Naturalmente, puedo equivocarme, pero este movimiento se parece tanto a los anteriores -
aunque en un giro curioso ha dejado de ser antiestatalista para ser muy proestado- que me
sorprendería que funcionara políticamente mejor que ellos. Depositar toda esperanza de
cambio en el 15M, me temo, es soltar una enorme cantidad de energía valiosa a la atmósfera.
Toda la experiencia histórica demuestra que, si se quieren cambiar las cosas pacíficamente -y
sin duda el 15M es un movimiento pacífico-, hay que hacerlo por medios institucionales.
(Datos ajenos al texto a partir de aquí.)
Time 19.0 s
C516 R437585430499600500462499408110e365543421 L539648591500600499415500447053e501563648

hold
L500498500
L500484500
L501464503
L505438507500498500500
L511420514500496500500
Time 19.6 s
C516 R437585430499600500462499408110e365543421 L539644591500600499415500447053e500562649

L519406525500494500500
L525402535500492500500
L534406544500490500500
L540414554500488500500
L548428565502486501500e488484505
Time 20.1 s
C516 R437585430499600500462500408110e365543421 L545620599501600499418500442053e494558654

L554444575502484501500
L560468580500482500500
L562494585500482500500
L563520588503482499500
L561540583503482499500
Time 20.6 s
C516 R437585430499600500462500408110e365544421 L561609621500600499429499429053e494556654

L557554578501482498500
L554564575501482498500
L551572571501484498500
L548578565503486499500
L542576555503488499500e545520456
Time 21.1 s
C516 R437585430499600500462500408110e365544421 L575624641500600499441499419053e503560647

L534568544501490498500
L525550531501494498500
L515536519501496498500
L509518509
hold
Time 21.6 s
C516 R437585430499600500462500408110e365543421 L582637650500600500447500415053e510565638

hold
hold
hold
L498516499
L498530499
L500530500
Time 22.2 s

Es
una lata, pero parece que no hay otra.

CT o la cultura de la transiciónes un libro que aborda tantos temas -desde las políticas
económicas al declive de la crítica literaria- que estas 1.500 palabras podrían ser 15.000. Pero
las tres cuestiones que he mencionado -una suerte de nuevo casticismo que ve a España en
términos de destino singular, una confusión entre el fracaso de ciertas ideas y la censura, y la
excesiva confianza en un movimiento que a juzgar por los precedentes históricos es poco
probable que pueda marcar la agenda política de fondo- sintetizan sus debilidades. Como los
autores del libro, creo que a la cultura y a la política españolas les vendría muy bien una
sacudida. A diferencia de muchos de ellos, no tengo ninguna esperanza puesta en la retórica
revolucionaria, tan osada pero tan reconfortante. Han eliminado el pragmatismo -esa sucia
palabra que, creo, les hace ver con malos ojos la Transición- de la ecuación, pero podría ser
que con ello se hubieran eliminado políticamente a sí mismos.